A full picture of the rescue story emerged only in the early 1990s, after the collapse of a repressive Communist regime that for half a century, kept Albania completely isolated from the rest of the world. That is why this exceptional story, confirmed by Yad Vashem only in 2007, remains, until today, virtually unknown to the larger public.
And so, we may rightly ask ourselves: What made Albanians risk their lives in order to save Jews? What is the significance of this story of bravery, honor and respect, and more specifically, what are we to learn from it?
The rescue of Jews in Albania was a matter of tradition and values. These noble acts originated from deeply-rooted Albanian traditions of hospitality, honor, and willingness to help those in need. Our ethical code of honor is called Besa, “the promise”. Its meaning is simple: You don’t betray your guest and you don’t betray your neighbor. Under Besa, any guest in an Albanian’s home is offered hospitality and must be protected at all costs. Author Harvey Sarner expressed it well in his book “Rescue in Albania,” when he said: “There are no foreigners in Albania, there are only guests”.
But what is fundamentally different about the Albanian story, as pointed out by Randi Winter, a Jewish writer who has documented stories of rescue, is that “Jews were not rescued in secret by the exceptional good persons. Entire villages knew about Jews in their midst, and no one turned them in”. Indeed, in Albania Jews were not hidden, they were hosted.
Moreover, Albanians never expected and never took any compensation for helping the Jews.
When their story finally became public, the Albanian rescuers were genuinely surprised by the publicity and the honors bestowed upon them. Indeed, these honorable people considered their heroic acts of loving-kindness (Chesed – in Hebrew) as simply doing their duty, as they believed that given the circumstances, anyone in their place would have done the same.
I would also like to emphasize that there is a long-standing tradition of interreligious harmony in Albania. (This harmony is perfectly illustrated today by the presence of Albanian religious leaders of Muslim, Catholic and Orthodox faith). In this context, it’s notable that throughout our long history, there has never been any trace of anti-Semitism. Regardless of which religion they belonged to, Albanian Muslims and Christians alike, considered helping Jews as a matter of national pride.
Listen to what the Jewish American Ambassador to Albania, Herman Bernstein, wrote in 1934: “There is no trace of any discrimination against Jews in Albania. Albania happens to be one of the rare lands in Europe today where religious prejudice and hate do not exist, even though Albanians themselves are divided into three faiths.”

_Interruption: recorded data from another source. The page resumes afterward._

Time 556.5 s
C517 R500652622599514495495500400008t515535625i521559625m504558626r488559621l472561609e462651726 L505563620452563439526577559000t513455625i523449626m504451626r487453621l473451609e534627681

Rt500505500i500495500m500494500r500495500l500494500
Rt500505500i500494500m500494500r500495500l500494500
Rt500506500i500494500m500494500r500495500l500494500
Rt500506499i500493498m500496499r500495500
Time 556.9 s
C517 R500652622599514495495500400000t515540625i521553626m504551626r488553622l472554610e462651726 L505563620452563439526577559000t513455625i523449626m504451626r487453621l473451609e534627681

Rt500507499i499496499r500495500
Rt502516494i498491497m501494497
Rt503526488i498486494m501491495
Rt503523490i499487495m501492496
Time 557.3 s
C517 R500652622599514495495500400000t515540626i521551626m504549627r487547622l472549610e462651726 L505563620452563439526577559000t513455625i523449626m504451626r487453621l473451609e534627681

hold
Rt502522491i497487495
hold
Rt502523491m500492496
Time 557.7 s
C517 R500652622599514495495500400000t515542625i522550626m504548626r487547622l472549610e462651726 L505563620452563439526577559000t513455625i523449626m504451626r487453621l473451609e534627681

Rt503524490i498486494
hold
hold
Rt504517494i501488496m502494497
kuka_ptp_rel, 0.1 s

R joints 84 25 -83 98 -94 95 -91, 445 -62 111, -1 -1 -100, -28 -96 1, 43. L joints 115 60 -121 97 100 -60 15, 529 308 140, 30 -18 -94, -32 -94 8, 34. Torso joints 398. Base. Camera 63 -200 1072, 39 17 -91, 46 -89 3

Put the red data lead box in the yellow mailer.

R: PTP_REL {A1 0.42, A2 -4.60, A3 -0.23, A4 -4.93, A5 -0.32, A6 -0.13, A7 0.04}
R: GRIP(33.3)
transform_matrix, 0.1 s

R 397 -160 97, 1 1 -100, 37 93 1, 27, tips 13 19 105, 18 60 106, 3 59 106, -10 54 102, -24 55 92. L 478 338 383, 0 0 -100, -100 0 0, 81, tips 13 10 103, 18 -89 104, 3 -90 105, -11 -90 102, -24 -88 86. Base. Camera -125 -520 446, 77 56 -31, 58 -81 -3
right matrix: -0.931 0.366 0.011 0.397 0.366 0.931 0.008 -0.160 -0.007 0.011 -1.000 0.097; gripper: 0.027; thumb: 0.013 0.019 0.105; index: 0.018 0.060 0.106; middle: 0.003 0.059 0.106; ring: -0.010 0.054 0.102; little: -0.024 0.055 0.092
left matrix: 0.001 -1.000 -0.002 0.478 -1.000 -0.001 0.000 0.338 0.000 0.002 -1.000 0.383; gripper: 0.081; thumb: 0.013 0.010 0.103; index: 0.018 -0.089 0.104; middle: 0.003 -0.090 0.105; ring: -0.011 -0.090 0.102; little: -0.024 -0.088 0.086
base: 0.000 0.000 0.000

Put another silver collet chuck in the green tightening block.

It is a powerful and enlightened message that Albanians have sent to the world through this story of hospitality, sacrifice and religious harmony. A message that is very much needed in today’s world.
I feel proud today to honor the legacy of the Albanian people and to be part of a nation, which stood on the right side of history, at the right time, and made the right decision.
Dear participants, let us never forget the irreversible consequences of hate, discrimination and indifference.
But it is not enough to remember the horrors of the past. Future generations must be taught to always take sides and stand against hate and racism. It is our common duty to strengthen our resolve in fighting the scourge of anti-Semitism, as well as any manifestation of hate, and promote the peaceful coexistence between different cultures, religions and peoples.
In concluding, let us renew our pledge to keep the memory alive and to never forget the moral imperative of Besa: cultivate tolerance, compassion and respect towards our fellow human beings, regardless of their origin or faith. For this, indeed, is the enduring lesson learned from the Albanian rescue of the Jews during the Holocaust.